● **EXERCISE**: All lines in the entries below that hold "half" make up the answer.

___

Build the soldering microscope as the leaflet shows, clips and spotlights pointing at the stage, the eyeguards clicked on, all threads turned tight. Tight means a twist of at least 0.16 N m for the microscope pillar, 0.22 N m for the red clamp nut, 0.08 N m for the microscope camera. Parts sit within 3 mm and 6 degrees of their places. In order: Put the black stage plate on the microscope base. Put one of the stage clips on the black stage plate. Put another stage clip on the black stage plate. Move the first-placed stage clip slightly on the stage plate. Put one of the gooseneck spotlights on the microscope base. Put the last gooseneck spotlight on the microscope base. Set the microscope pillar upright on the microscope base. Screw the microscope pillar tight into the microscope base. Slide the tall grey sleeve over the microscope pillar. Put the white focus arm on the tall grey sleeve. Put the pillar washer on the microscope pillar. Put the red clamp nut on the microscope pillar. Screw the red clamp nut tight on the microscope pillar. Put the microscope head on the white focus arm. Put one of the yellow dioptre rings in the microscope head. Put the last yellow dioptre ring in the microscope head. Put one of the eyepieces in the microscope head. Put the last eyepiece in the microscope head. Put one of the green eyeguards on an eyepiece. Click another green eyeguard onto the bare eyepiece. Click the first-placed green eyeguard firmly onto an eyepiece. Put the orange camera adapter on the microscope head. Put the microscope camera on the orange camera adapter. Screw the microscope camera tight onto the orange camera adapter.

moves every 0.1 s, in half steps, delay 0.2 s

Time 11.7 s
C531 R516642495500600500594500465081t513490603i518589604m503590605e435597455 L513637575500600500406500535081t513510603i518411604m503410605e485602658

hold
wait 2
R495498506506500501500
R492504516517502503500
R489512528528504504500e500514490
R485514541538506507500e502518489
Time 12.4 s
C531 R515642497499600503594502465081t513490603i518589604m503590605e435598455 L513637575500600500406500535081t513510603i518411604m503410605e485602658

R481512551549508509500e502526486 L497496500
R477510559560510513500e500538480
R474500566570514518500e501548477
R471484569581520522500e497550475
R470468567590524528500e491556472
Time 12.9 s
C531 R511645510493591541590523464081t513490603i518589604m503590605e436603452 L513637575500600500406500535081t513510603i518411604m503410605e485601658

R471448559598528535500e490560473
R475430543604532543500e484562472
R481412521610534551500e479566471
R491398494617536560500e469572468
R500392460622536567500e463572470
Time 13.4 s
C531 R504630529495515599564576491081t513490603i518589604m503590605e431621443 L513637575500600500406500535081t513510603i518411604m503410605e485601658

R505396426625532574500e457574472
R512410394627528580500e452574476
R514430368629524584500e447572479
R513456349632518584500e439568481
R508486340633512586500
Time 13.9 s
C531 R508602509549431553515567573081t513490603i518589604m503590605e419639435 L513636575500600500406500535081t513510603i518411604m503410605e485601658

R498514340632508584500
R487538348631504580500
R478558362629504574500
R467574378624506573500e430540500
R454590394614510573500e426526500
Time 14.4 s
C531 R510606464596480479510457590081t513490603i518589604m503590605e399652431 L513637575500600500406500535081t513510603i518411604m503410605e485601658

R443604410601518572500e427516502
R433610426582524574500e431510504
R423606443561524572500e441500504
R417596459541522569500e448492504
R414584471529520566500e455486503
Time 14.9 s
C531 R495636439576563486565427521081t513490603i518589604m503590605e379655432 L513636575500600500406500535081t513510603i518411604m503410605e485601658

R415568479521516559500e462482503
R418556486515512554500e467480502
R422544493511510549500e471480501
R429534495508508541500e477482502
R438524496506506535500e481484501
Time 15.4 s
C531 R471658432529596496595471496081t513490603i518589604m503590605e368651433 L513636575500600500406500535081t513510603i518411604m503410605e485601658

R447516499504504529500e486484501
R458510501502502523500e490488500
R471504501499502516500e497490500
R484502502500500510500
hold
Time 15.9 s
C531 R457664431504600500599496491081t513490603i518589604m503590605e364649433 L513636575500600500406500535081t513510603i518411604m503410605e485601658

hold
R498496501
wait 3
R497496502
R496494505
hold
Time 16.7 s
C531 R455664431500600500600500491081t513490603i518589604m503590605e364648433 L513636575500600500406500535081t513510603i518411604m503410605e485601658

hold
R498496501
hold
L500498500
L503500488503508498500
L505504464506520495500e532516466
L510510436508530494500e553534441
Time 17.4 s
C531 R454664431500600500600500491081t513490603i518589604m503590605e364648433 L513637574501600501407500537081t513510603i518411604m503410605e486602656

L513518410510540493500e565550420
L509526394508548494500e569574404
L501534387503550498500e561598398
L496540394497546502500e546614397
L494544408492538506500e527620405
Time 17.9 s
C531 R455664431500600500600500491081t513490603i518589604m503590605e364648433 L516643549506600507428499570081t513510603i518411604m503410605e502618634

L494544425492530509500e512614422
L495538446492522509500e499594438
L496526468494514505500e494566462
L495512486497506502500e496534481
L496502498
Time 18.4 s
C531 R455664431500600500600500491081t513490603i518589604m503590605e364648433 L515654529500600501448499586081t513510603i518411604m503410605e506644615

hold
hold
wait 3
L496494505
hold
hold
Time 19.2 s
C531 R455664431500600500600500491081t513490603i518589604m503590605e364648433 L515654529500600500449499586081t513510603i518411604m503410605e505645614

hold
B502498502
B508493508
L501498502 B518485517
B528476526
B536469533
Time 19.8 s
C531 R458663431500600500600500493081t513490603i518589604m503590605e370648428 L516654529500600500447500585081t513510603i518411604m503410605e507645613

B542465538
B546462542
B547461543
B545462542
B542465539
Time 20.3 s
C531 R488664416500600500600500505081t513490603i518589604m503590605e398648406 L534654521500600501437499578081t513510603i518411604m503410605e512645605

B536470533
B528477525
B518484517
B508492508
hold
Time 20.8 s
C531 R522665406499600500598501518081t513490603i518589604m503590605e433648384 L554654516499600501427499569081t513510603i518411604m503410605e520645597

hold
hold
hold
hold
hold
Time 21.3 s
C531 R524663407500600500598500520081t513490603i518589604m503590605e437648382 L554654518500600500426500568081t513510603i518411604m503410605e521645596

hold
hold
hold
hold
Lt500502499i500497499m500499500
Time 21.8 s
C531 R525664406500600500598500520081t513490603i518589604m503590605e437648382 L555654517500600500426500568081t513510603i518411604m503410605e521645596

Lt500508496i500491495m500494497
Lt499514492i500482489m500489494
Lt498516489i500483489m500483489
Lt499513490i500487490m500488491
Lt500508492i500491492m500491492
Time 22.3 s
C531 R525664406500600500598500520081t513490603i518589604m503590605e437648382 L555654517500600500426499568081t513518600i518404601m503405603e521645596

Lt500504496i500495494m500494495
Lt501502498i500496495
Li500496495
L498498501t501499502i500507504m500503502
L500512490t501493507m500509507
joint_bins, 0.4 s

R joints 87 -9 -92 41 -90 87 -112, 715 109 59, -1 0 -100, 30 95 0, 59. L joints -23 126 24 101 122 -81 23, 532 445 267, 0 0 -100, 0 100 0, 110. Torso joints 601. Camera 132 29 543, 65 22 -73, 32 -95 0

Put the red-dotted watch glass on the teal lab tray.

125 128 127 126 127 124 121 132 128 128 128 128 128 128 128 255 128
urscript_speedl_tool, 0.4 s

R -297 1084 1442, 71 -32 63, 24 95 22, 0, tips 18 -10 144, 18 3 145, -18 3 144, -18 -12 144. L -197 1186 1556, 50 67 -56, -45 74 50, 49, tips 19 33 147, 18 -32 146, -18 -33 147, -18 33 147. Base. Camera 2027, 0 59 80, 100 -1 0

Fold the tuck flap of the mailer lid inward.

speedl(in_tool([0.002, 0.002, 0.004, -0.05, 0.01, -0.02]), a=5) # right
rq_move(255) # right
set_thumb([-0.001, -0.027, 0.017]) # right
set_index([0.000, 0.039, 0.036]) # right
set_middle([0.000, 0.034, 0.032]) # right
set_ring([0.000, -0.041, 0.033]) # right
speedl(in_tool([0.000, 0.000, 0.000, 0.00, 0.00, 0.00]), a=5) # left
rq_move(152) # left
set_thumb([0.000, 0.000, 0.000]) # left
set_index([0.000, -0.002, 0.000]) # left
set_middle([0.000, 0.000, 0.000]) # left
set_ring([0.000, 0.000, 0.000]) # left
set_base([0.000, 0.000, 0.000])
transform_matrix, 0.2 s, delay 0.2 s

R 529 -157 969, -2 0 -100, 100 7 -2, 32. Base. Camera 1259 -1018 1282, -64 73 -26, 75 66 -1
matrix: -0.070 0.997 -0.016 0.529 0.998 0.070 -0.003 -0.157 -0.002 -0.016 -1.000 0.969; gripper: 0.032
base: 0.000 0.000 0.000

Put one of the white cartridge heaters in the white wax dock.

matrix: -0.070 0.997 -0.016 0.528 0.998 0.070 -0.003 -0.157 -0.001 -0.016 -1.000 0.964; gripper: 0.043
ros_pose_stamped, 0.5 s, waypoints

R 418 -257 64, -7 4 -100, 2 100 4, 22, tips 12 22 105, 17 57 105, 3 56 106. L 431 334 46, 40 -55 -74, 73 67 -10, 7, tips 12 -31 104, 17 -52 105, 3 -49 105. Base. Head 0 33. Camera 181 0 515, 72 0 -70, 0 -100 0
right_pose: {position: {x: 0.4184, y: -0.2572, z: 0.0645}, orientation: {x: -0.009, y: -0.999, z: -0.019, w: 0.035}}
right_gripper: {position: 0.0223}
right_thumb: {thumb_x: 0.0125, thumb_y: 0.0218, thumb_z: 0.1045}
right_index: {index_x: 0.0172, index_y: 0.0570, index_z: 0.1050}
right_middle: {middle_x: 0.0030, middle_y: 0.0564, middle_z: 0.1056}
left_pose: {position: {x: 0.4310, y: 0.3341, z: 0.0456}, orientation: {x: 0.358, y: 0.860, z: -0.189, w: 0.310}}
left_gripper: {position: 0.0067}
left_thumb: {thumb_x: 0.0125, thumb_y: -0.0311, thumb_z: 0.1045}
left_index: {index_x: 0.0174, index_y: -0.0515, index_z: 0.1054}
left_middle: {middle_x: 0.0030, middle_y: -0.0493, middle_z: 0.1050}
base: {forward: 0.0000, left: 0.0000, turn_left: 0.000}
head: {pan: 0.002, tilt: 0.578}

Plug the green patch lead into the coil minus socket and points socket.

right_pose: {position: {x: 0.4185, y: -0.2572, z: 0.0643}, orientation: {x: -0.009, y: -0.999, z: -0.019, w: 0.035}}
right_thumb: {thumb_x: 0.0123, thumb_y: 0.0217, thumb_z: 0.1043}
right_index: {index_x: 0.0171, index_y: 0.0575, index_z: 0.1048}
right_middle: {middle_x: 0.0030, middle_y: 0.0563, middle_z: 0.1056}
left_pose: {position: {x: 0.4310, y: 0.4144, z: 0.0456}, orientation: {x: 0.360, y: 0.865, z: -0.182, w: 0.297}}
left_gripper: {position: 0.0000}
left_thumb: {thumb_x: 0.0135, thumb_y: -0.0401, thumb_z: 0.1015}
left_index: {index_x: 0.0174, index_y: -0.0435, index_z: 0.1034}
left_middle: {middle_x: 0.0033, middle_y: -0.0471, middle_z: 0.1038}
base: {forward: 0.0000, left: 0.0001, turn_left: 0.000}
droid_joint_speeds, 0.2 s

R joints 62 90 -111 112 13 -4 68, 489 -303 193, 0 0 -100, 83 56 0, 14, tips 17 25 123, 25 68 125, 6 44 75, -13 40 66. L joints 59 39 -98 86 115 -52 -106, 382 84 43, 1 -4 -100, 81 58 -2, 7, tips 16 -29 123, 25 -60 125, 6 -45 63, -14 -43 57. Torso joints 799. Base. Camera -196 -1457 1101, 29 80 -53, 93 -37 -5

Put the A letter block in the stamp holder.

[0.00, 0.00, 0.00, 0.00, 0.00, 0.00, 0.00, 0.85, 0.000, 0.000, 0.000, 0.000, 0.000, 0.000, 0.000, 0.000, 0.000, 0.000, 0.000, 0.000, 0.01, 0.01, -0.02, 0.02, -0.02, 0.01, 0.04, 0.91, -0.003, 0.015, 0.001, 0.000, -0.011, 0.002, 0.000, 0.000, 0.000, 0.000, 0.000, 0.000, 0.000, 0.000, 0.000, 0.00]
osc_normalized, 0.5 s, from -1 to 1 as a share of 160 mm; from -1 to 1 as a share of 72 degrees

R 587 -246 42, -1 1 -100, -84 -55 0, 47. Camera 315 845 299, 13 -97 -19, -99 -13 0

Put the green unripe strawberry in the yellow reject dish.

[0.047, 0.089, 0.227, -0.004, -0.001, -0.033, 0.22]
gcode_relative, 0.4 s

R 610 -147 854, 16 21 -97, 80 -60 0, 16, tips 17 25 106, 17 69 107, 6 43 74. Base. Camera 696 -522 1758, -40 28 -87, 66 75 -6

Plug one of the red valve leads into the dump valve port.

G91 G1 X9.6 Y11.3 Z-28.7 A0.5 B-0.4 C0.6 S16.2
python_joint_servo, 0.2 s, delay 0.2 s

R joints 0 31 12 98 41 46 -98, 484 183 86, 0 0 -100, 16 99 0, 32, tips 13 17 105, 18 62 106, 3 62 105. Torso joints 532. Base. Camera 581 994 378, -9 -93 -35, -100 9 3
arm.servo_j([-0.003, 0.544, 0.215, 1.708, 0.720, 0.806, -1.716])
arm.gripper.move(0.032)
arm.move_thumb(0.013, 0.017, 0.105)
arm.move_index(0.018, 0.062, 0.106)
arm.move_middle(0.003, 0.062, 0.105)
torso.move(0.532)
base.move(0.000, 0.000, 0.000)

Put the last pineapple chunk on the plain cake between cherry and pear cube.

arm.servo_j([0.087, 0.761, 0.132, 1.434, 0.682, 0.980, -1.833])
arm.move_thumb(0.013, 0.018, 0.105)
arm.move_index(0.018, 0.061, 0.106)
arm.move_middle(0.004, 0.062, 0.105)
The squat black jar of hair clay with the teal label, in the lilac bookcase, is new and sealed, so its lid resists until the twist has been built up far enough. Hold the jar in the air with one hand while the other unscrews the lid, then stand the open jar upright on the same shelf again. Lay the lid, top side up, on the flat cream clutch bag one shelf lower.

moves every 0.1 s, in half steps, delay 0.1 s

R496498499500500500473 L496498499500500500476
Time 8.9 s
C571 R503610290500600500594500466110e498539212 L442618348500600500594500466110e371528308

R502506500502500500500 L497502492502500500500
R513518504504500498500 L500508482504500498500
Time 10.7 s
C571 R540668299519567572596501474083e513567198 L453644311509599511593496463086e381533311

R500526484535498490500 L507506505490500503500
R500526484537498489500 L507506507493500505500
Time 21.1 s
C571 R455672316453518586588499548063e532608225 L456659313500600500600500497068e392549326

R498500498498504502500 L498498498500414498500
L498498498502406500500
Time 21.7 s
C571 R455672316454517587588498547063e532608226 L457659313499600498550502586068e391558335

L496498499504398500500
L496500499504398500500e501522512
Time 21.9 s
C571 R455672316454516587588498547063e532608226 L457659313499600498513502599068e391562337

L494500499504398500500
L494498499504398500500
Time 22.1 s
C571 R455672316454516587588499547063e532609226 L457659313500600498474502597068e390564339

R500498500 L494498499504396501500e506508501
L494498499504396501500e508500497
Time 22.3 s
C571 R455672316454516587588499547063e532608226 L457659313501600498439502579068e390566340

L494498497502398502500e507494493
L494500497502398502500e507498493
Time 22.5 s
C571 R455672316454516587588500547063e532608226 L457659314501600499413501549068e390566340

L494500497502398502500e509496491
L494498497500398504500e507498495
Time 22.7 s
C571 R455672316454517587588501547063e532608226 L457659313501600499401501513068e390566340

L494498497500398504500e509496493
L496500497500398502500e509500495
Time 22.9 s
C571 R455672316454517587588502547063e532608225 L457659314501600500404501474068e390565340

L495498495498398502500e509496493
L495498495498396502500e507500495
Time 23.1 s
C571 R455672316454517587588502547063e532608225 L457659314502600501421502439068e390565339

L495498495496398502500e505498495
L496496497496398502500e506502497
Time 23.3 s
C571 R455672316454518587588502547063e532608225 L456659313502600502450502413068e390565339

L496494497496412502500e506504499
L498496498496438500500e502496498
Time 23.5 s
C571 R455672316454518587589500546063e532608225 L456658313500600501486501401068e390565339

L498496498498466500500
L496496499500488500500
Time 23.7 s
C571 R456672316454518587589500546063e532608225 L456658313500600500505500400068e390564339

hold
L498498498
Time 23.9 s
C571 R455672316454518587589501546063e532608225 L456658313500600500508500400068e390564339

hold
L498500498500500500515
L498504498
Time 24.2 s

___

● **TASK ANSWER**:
moves every 0.1 s, in half steps, delay 0.2 s
moves every 0.1 s, in half steps, delay 0.1 s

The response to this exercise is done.